ENGL 300 Reading Major Texts (5) A&H
Intensive examination of one or a few major works of literature that have stood the test of time. Classroom work to develop skills of careful and critical reading. Readings consist of major works by significant pre-contemporary authors and of selected supplementary materials. Offered: AWSp.
ENGL 302 Critical Practice (5) A&H
Intensive study of, and exercise in, applying important or influential interpretive practices for studying language, literature, and culture, along with consideration of their powers/limits. Focuses on developing critical writing abilities. Topics vary and may include critical and interpretive practice from scripture and myth to more contemporary approaches, including newer interdisciplinary practices. Prerequisite: minimum 2.0 in ENGL 202.
ENGL 303 History of Literary Criticism and Theory I (5) A&H
Literary criticism and theory from its beginnings in Plato through the early twentieth century. Philosophical and theoretical grounds for critical practice put forward by philosophers and critics.
ENGL 304 History of Literary Criticism and Theory II (5) A&H
Provides an introduction to contemporary literary, cultural, and critical theory and modern antecedents. Explores frameworks used in study of literature and culture by scholars today.
ENGL 305 Theories of Imagination (5) A&H/SSc
Survey of theories of imagination since the seventeenth century. Focuses on the uses of the concept in literature, criticism, science, and society.
ENGL 306 Introduction to Rhetoric (5) A&H
Introduces rhetorical theory from the classical period to the present, including an overview of core issues, vocabulary, and concepts in rhetorical theory; a discussion of methods for studying rhetoric, and a consideration of the social importance of studying rhetoric in the contemporary moment.
ENGL 307 Cultural Studies (5) A&H
Overview of cultural studies with a focus on reading texts or objects using cultural studies methods and writing analytic essays using cultural studies methods. Focuses on culture as a site of political and social debate and struggle.
ENGL 308 Marxism and Literary Theory (5) A&H
Introduces Marxist theory and methodology. Explores how and why Marx's writings, Marxist theory, and materialist methods became central to the study of literature and culture over the course of the twentieth century.

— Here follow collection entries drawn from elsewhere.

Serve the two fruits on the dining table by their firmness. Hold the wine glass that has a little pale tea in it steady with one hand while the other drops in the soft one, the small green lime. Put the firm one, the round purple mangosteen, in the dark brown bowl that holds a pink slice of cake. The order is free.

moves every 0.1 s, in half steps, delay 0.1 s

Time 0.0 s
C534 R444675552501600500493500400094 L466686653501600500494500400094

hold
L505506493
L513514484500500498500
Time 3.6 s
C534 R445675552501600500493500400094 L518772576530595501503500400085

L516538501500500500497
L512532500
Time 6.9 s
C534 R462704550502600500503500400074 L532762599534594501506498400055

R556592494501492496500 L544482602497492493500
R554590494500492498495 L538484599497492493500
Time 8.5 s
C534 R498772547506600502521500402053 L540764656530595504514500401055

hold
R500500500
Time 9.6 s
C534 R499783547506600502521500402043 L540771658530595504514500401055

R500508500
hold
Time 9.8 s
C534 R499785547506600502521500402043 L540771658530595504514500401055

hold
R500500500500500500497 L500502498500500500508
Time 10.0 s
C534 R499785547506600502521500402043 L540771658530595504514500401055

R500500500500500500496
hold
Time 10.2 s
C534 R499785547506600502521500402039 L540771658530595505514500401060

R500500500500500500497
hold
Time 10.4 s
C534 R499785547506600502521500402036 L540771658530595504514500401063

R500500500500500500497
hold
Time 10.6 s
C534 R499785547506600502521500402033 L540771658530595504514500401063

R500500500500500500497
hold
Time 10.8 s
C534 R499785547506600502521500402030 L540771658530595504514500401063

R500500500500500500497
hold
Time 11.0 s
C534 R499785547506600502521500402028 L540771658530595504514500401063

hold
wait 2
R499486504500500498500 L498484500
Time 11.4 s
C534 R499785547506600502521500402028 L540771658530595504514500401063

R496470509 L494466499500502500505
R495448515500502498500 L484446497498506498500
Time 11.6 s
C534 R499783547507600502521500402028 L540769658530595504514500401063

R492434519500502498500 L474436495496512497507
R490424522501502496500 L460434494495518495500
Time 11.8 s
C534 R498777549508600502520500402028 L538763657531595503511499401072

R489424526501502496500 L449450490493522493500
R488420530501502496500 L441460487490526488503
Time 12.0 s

ENGL 309 Theories of Reading (5) A&H
Investigates what it means to be a reader. Centers on authorial and reading challenges, shifting cultural and theoretical norms, and changes in the public's reading standards.
ENGL 310 The Bible as Literature (5) A&H
Introduction to the development of the religious ideas and institutions of ancient Israel, with selected readings from the Old Testament and New Testament. Emphasis on reading The Bible with literary and historical understanding.
ENGL 311 Modern Jewish Literature in Translation (5) A&H
Survey of Jewish experience and its literary expression since 1880. Includes such Yiddish writers as Sholom Aleichem, Peretz, and I. B. Singer; such Israeli writers as Agnon, Hazaz, and Appelfeld; and such writers in non-Jewish languages as Primo Levi and Kafka.
ENGL 312 Jewish Literature: Biblical to Modern (5) SSc/A&H, DIV
A study of Jewish literature from Biblical narrative and rabbinic commentary to modern prose and poetry with intervening texts primarily organized around major themes: martyrdom and suffering, destruction and exile, messianism, Hasidism and Enlightenment, Yiddishism and Zionism. Various critical approaches; geographic and historic contexts. Course overlaps with: MELC 310. Offered: jointly with JEW ST 312.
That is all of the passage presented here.